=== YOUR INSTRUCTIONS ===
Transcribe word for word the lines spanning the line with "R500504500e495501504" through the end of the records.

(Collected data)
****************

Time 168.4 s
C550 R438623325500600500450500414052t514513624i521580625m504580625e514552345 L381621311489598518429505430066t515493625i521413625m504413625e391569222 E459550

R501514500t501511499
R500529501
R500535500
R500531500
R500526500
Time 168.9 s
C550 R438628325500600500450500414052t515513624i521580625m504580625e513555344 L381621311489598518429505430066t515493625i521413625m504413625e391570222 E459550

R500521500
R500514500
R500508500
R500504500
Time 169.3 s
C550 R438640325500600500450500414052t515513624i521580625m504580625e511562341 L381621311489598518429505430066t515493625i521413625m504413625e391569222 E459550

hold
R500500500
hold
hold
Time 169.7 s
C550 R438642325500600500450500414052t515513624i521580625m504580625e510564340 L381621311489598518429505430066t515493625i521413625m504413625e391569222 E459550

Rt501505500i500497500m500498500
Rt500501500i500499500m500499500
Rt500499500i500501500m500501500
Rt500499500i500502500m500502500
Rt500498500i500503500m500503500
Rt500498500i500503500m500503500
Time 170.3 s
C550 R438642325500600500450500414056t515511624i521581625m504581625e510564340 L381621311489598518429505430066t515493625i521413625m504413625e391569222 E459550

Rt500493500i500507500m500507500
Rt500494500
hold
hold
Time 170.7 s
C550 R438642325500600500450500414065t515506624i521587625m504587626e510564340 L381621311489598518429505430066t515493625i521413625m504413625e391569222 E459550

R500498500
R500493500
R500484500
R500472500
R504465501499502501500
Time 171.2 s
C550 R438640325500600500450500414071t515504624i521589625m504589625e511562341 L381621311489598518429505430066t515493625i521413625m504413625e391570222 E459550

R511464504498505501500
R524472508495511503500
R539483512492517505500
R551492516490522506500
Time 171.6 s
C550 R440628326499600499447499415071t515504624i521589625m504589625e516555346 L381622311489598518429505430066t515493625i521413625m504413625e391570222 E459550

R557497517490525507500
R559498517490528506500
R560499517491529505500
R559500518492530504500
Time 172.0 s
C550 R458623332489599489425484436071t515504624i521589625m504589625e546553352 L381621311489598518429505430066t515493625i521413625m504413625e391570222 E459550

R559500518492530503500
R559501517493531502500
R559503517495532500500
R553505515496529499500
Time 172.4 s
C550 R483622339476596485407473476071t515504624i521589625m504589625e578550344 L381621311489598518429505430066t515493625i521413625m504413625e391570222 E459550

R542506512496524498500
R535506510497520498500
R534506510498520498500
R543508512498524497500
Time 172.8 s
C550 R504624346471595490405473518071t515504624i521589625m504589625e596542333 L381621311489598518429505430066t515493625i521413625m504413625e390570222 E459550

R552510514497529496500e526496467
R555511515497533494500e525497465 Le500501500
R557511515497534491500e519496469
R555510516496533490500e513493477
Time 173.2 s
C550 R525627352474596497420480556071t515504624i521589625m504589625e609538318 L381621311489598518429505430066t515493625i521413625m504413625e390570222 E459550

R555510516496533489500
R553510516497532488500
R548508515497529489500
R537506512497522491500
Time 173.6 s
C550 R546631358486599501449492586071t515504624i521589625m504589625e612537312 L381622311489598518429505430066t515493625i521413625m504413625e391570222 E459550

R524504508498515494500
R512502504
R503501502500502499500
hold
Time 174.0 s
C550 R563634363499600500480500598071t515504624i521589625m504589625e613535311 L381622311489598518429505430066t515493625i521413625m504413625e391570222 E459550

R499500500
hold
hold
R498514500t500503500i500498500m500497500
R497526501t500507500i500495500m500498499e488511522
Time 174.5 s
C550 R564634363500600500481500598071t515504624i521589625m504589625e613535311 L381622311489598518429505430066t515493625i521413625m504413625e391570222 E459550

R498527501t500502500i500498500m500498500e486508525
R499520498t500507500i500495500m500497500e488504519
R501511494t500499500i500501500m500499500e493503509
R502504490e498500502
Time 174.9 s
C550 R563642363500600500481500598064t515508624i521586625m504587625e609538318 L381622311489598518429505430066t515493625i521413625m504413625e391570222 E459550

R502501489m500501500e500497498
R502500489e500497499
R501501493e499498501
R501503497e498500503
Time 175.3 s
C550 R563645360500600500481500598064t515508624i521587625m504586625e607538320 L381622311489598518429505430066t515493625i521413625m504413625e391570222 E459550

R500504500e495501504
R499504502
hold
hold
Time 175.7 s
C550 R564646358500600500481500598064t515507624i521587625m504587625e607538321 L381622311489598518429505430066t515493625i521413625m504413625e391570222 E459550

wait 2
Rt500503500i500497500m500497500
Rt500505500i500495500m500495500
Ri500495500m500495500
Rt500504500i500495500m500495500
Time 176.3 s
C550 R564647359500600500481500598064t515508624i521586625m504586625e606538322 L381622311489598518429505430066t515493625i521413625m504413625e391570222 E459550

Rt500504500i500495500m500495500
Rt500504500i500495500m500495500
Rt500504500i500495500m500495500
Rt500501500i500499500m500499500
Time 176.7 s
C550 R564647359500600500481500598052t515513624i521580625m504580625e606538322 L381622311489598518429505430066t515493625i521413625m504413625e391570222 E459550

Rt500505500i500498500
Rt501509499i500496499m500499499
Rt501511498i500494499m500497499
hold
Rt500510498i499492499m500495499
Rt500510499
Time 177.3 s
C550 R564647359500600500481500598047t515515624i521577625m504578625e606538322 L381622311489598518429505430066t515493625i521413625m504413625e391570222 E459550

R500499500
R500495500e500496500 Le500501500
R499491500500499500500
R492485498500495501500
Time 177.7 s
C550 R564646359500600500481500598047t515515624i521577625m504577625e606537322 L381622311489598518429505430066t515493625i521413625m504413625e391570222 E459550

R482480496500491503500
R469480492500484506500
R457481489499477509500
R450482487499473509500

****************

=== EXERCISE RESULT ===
R500504500e495501504
R499504502
hold
hold
Time 175.7 s
C550 R564646358500600500481500598064t515507624i521587625m504587625e607538321 L381622311489598518429505430066t515493625i521413625m504413625e391570222 E459550

wait 2
Rt500503500i500497500m500497500
Rt500505500i500495500m500495500
Ri500495500m500495500
Rt500504500i500495500m500495500
Time 176.3 s
C550 R564647359500600500481500598064t515508624i521586625m504586625e606538322 L381622311489598518429505430066t515493625i521413625m504413625e391570222 E459550

Rt500504500i500495500m500495500
Rt500504500i500495500m500495500
Rt500504500i500495500m500495500
Rt500501500i500499500m500499500
Time 176.7 s
C550 R564647359500600500481500598052t515513624i521580625m504580625e606538322 L381622311489598518429505430066t515493625i521413625m504413625e391570222 E459550

Rt500505500i500498500
Rt501509499i500496499m500499499
Rt501511498i500494499m500497499
hold
Rt500510498i499492499m500495499
Rt500510499
Time 177.3 s
C550 R564647359500600500481500598047t515515624i521577625m504578625e606538322 L381622311489598518429505430066t515493625i521413625m504413625e391570222 E459550

R500499500
R500495500e500496500 Le500501500
R499491500500499500500
R492485498500495501500
Time 177.7 s
C550 R564646359500600500481500598047t515515624i521577625m504577625e606537322 L381622311489598518429505430066t515493625i521413625m504413625e391570222 E459550

R482480496500491503500
R469480492500484506500
R457481489499477509500
R450482487499473509500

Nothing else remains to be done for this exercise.